Asbestos Textile Workers Face Increased Chance of Cancer, Study Says

Tuesday, August 4, 2009

By Wade Rawlins
Workers in North Carolina textiles mills that used asbestos in manufacturing are at higher risk of lung cancer and other serious illnesses, according to a new study in an international journal on environmental and workplace health. The study, by researchers at Duke University, the University of North Carolina at Chapel Hill and the University of Nevada, in the current issue of Occupational and Environmental Medicine offers further evidence that exposure to chrysotile asbestos in textile manufacturing is associated with an increased risk of lung cancer, mesothelioma and asbestosis.

Researchers tracked 5,770 workers who worked at least one day in one of four North Carolina textile plants that produced asbestos products between 1950 and 1973. They found that the workers’ mortality rate from all causes as well lung cancer and other cancers was significantly higher than expected compared to the national population. They also found that the risk of lung cancer and asbestosis increased in proportion to the estimated exposure to asbestos fibers.
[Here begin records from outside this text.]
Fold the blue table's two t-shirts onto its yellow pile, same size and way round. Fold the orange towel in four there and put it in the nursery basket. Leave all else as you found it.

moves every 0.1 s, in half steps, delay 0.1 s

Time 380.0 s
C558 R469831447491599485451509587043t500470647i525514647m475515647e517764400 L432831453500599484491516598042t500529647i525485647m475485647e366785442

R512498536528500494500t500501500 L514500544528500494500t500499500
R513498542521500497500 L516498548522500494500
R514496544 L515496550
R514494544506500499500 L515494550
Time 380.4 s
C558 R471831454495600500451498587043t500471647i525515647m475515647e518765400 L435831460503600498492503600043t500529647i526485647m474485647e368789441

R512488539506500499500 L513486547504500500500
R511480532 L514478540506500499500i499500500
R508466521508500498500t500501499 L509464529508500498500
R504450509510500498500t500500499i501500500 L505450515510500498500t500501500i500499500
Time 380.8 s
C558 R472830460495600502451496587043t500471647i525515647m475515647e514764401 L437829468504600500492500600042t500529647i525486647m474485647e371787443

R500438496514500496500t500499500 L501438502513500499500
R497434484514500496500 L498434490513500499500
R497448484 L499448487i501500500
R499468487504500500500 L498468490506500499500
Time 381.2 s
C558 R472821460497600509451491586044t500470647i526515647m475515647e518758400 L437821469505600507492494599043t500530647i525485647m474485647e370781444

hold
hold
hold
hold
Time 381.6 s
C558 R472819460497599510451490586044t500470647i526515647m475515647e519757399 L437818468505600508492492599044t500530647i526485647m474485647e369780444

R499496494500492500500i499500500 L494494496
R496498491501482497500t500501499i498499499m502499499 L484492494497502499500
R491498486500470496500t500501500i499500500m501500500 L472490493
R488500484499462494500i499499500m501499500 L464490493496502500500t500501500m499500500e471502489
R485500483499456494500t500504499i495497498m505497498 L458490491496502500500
Asbestos is the name of a group of fibrous minerals with long thin fibers. It is a known human carcinogen, according to the World Health Organization, and the U.S. Environmental Protection Agency, linked to lung cancer, mesothelioma and other respiratory illnesses. Its use is now highly regulated. But until the 1970s, asbestos was widely used in manufacturing, particularly for building materials, because of its properties of heat resistance and durability.

The textile plants, which were located in Charlotte, Davidson and Marshville, converted raw asbestos, imported primarily from Canada, and cotton fibers into yarn and woven materials.

There are two general types of asbestos: amphibole and chrysotile asbestos. And there is some debate among scientists about the relative toxicity of the different forms. Some studies have suggested that amphibole fibers stay in the lungs longer and may be more toxic to humans.

The researchers focused on chrysotile asbestos, which was used in these textile mills to produce yarn and other woven materials. (That’s the same form of asbestos fibers detected in samples taken from the World Trade Center site after the terrorist attacks on Sept. 11.)

The researchers findings challenge studies that suggest that chrysotile asbestos is safe for use or does not cause mesothelioma.

The researchers reported that mortality rates for lung cancer, and mesothelioma, a cancer of the lining of the lungs, were all significantly higher than expected. For lung cancer, the mortality rate increased with the length of employment, they said.

The researchers estimated textile workers exposure to asbestos fibers using work records and about 3,600 industrial hygiene measurements taken in the plants by North Carolina health department investigators between 1935 and 1986. That helped them estimate fiber concentrations in the air.

One limitation the researchers faced was that mesothelioma was not coded separately as a cause of death by the International Classification of Diseases until 1999. So textile workers who died before that wouldn’t have had that listed as a cause of death. The researchers said the mortality rates for mesothelioma and pleural cancer combined was substantially greater than expected, though imprecise because of the small number coded that way.

Exposure to asbestos usually occurs by breathing air contaminated with microscopic asbestos fibers such as in workplaces that use asbestos. The adverse health effects of the exposure often do not show up for 20 to 30 years.

In 1998, federal environmental regulators banned all new uses of asbestos; established used are still allowed. EPA regulates the release of asbestos from factories and during building demolition or renovation to prevent asbestos from getting into the environment. EPA established regulations that require school systems to inspect for damaged asbestos and to eliminate or reduce the exposure by sealing the asbestos or removing it.